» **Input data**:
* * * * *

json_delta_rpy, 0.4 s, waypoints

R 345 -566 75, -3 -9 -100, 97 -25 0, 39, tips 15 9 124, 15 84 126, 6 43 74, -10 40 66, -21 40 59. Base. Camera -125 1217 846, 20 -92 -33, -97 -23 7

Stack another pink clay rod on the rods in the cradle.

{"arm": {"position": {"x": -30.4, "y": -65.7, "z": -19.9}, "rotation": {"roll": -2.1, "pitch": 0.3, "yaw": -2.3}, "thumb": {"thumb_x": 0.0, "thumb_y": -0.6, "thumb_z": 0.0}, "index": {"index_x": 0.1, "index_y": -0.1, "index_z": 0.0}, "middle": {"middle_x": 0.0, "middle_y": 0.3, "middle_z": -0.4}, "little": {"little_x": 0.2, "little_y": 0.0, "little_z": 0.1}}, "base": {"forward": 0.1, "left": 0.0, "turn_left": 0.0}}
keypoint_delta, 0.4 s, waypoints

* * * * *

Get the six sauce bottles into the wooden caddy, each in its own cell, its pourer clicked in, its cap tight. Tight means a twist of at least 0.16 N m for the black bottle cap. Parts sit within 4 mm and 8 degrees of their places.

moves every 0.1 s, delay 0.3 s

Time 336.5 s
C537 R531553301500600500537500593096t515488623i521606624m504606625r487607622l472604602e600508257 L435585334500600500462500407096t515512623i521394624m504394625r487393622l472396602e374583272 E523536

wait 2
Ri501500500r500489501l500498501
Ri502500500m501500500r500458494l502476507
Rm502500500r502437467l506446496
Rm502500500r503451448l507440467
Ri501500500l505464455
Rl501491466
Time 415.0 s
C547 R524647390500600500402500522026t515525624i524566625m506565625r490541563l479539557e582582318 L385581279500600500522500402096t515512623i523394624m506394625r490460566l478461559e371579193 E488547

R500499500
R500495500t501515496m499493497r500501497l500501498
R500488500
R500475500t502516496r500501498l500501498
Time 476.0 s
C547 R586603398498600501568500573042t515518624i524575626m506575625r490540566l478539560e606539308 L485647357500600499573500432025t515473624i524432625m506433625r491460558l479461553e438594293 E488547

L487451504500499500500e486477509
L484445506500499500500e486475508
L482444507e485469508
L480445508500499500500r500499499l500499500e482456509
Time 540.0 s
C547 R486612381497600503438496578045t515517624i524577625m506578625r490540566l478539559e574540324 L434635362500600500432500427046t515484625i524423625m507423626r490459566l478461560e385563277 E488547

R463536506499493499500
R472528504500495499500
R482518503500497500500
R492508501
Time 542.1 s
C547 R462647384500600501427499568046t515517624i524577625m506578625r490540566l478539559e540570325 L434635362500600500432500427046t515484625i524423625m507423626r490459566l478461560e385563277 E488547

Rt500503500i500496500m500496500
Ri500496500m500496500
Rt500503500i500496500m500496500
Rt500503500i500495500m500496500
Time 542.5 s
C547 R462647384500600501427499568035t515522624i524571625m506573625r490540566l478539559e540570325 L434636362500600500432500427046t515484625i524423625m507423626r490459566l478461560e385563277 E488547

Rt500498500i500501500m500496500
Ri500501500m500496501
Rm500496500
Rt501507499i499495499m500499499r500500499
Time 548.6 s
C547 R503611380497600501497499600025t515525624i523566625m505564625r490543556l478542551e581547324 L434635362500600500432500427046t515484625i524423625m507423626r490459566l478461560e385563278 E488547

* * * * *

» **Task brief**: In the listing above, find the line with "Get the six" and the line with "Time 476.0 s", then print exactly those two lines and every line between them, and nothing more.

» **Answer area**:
Get the six sauce bottles into the wooden caddy, each in its own cell, its pourer clicked in, its cap tight. Tight means a twist of at least 0.16 N m for the black bottle cap. Parts sit within 4 mm and 8 degrees of their places.

moves every 0.1 s, delay 0.3 s

Time 336.5 s
C537 R531553301500600500537500593096t515488623i521606624m504606625r487607622l472604602e600508257 L435585334500600500462500407096t515512623i521394624m504394625r487393622l472396602e374583272 E523536

wait 2
Ri501500500r500489501l500498501
Ri502500500m501500500r500458494l502476507
Rm502500500r502437467l506446496
Rm502500500r503451448l507440467
Ri501500500l505464455
Rl501491466
Time 415.0 s
C547 R524647390500600500402500522026t515525624i524566625m506565625r490541563l479539557e582582318 L385581279500600500522500402096t515512623i523394624m506394625r490460566l478461559e371579193 E488547

R500499500
R500495500t501515496m499493497r500501497l500501498
R500488500
R500475500t502516496r500501498l500501498
Time 476.0 s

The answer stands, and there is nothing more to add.